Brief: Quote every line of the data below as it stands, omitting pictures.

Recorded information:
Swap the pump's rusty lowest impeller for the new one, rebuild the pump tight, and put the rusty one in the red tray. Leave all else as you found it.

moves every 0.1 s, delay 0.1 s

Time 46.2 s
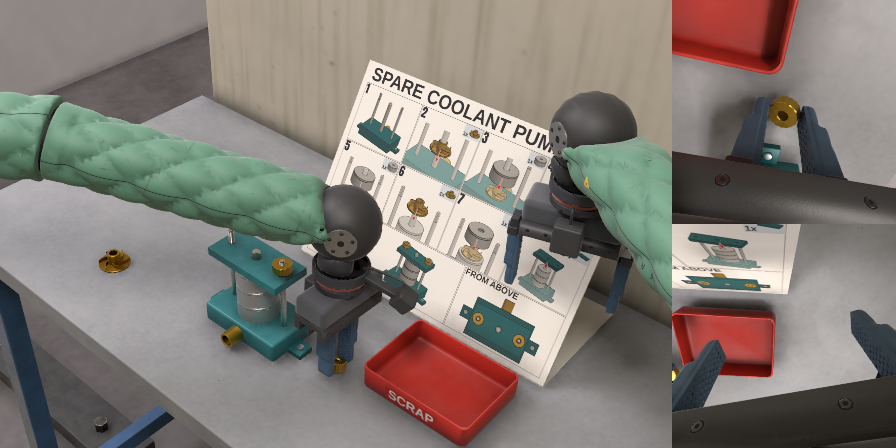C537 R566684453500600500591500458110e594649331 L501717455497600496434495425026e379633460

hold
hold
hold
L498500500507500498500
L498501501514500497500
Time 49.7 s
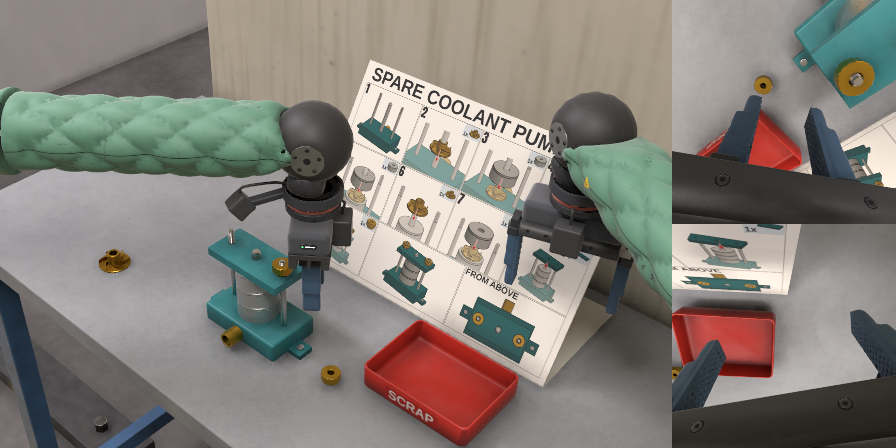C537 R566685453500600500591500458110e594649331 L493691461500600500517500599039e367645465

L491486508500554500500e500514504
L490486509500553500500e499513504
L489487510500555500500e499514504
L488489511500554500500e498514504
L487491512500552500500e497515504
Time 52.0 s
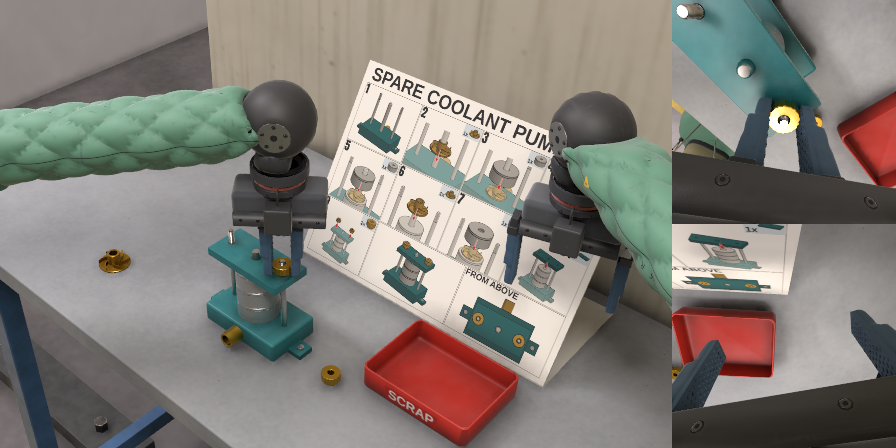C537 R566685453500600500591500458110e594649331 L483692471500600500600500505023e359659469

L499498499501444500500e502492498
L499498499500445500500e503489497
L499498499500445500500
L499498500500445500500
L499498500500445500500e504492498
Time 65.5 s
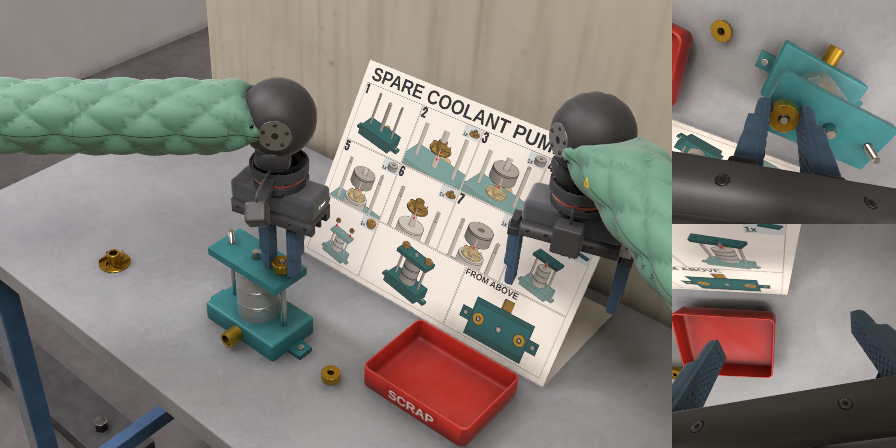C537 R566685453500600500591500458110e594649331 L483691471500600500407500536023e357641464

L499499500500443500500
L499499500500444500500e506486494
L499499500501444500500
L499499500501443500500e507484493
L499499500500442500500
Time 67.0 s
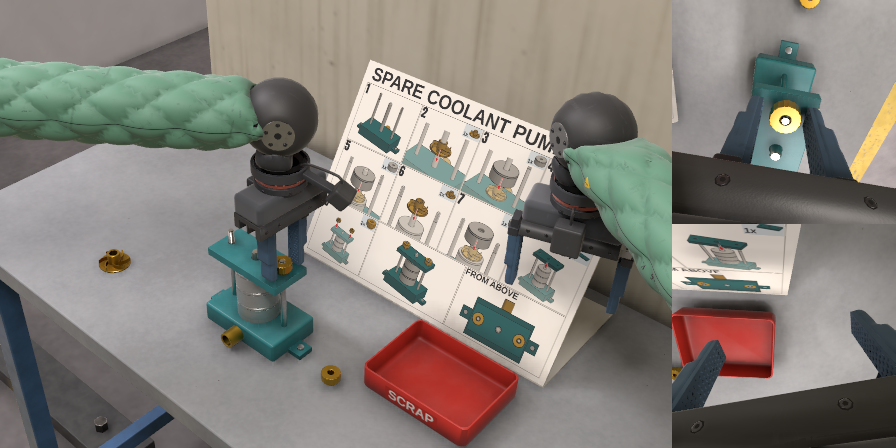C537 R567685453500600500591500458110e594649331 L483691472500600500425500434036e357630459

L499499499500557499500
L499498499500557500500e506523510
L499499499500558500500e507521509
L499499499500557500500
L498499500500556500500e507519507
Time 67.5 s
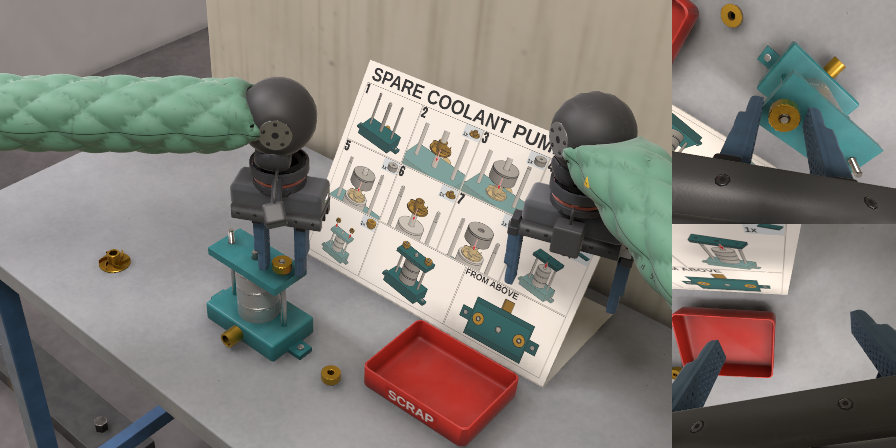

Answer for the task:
Swap the pump's rusty lowest impeller for the new one, rebuild the pump tight, and put the rusty one in the red tray. Leave all else as you found it.

moves every 0.1 s, delay 0.1 s

Time 46.2 s
C537 R566684453500600500591500458110e594649331 L501717455497600496434495425026e379633460

hold
hold
hold
L498500500507500498500
L498501501514500497500
Time 49.7 s
C537 R566685453500600500591500458110e594649331 L493691461500600500517500599039e367645465

L491486508500554500500e500514504
L490486509500553500500e499513504
L489487510500555500500e499514504
L488489511500554500500e498514504
L487491512500552500500e497515504
Time 52.0 s
C537 R566685453500600500591500458110e594649331 L483692471500600500600500505023e359659469

L499498499501444500500e502492498
L499498499500445500500e503489497
L499498499500445500500
L499498500500445500500
L499498500500445500500e504492498
Time 65.5 s
C537 R566685453500600500591500458110e594649331 L483691471500600500407500536023e357641464

L499499500500443500500
L499499500500444500500e506486494
L499499500501444500500
L499499500501443500500e507484493
L499499500500442500500
Time 67.0 s
C537 R567685453500600500591500458110e594649331 L483691472500600500425500434036e357630459

L499499499500557499500
L499498499500557500500e506523510
L499499499500558500500e507521509
L499499499500557500500
L498499500500556500500e507519507
Time 67.5 s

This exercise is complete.